Kylo - sample template - Data Ingest - Feed stuck on step 2 "Initialize cleanup Parameters"

547 views
Skip to first unread message

vijayarajan marimuthu

unread,
Apr 12, 2017, 1:44:46 PM4/12/17
to Kylo Community
Hi Kylo community,

 I've installed Kylo on my HDP cluster.
After successful log on , I've imported the sample template "Data Ingest" and created new feed for "user data" as instructed in the demo video.

When i try to run the feed with sample data (userdata2.csv) , the feed is keep running for more than 2 hrs and got stuck in step 2:  with out showing any error .

Here by I've attached the screen shot of the Feed Job steps, Please let me know where to start the troubleshoot ?

Thanks
Vijay





kylo_feed_job_steps.PNG

Matt Hutton

unread,
Apr 12, 2017, 2:05:45 PM4/12/17
to Kylo Community

First check your installation.  When you import the data ingest template, did you check 'import re-usable template' when prompted?  If not, please reimport.   To verify everything is correctly setup, go to NiFi and you should see a process group called 'reusable_templates' with an embedded process group called 'standard-ingest'.   Then verify your feed shows up in the top-level 'webapps' process group and embedded process group called 'userdata'. You should see the output ports wired to the import port of the standard-ingest process group in reusable_templates. 

Also, it looks like the job you attached was a delete operation vs. an ingest.  This would be triggered by selecting 'Delete feed' from the feed's menu. Once you verify your install, please try again.  You can abandon the long running job in the operations manager.

vijayarajan marimuthu

unread,
Apr 14, 2017, 11:49:26 AM4/14/17
to Kylo Community
Thanks Matt.

After re-import the template, the issue resolved.

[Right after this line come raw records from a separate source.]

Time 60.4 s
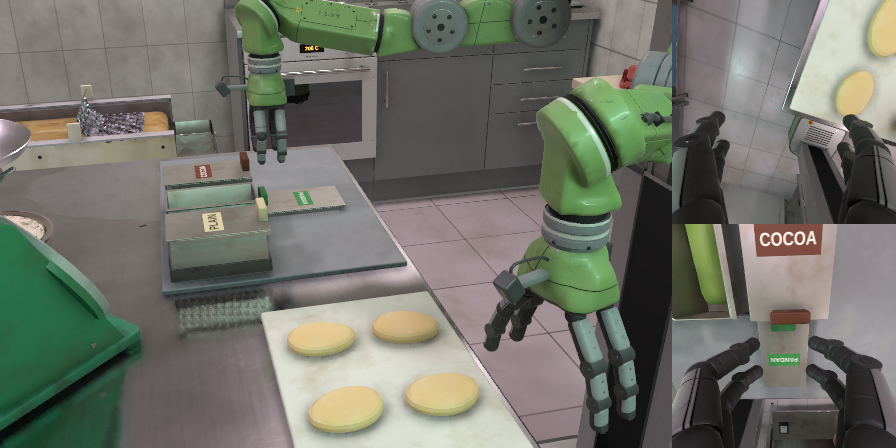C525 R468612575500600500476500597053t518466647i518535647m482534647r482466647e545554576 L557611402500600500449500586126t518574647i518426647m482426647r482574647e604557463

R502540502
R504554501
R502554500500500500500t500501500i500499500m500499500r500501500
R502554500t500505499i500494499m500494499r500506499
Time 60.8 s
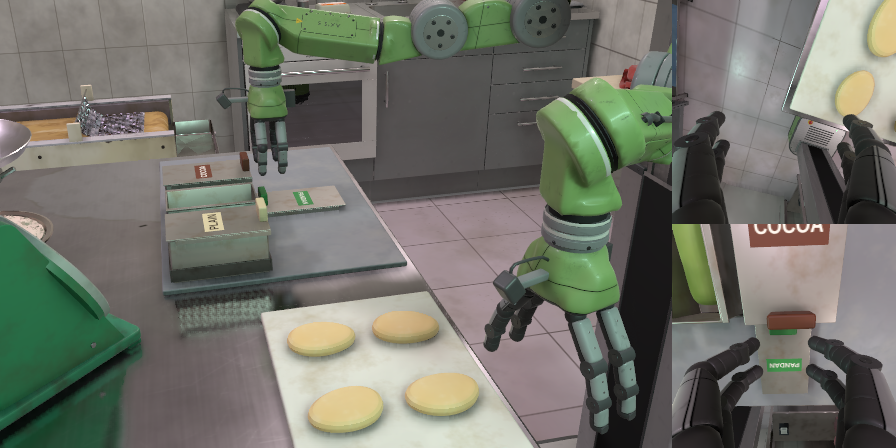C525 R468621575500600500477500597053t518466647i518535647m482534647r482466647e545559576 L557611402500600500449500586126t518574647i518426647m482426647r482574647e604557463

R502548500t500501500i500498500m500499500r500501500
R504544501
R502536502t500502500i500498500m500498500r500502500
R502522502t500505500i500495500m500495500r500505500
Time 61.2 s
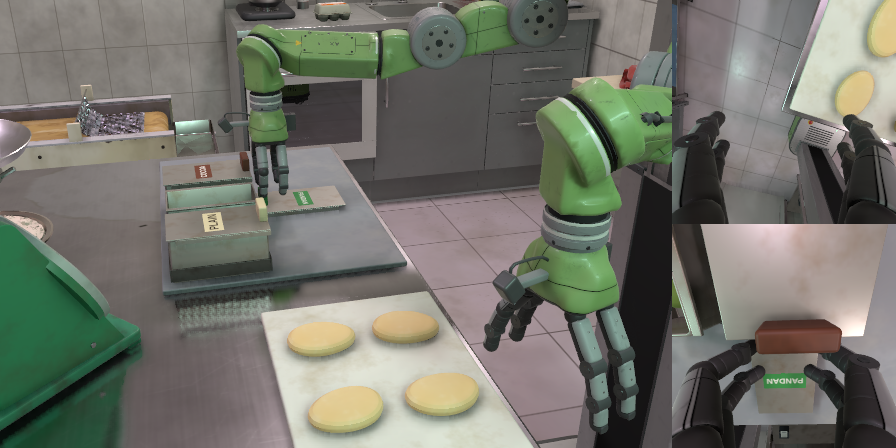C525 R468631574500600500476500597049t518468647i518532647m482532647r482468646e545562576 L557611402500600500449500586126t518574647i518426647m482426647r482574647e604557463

But  again the job failed with the feed "index schema service" step 3 : Query Hive Table Schema with the following error

ExecuteSQL[id=2bd64d86-2b1f-1ef0-f632-284eb777a3f7] Unable to execute SQL select query SELECT d.NAME DATABASE_NAME, d.OWNER_NAME OWNER, t.CREATE_TIME, t.TBL_NAME, t.TBL_TYPE, c.COLUMN_NAME, c.TYPE_NAME FROM hive.COLUMNS_V2 c JOIN hive.SDS s on s.CD_ID = c.CD_ID JOIN hive.TBLS t ON s.SD_ID=t.SD_ID JOIN hive.DBS d on d.DB_ID = t.DB_ID where d.name = 'webapps'and t.tbl_name = 'user_data_ingest'; for StandardFlowFileRecord[uuid=a982109a-1fc3-4a0c-9324-ad04c8733a71,claim=StandardContentClaim [resourceClaim=StandardResourceClaim[id=1492184461121-1, container=default, section=1], offset=281015, length=48],offset=0,name=349054303986753,size=48] due to org.apache.nifi.processor.exception.ProcessException: org.apache.commons.dbcp.SQLNestedException: Cannot create PoolableConnectionFactory (Could not connect to address=(host=localhost)(port=3306)(type=master) : Connection refused); routing to failure: org.apache.nifi.processor.exception.ProcessException: org.apache.commons.dbcp.SQLNestedException: Cannot create PoolableConnectionFactory (Could not connect to address=(host=localhost)(port=3306)(type=master) : Connection refused) 


I've configured /opt/kylo/kylo-services/conf/application.properties file with following properties

hive.metastore.datasource.driverClassName=org.mariadb.jdbc.Driver
hive.metastore.datasource.url=jdbc:mysql://xx.xxx.x.xxx:3306/hive

I'm not sure, how the host=localhost appearing in the error instead of configured ip address ?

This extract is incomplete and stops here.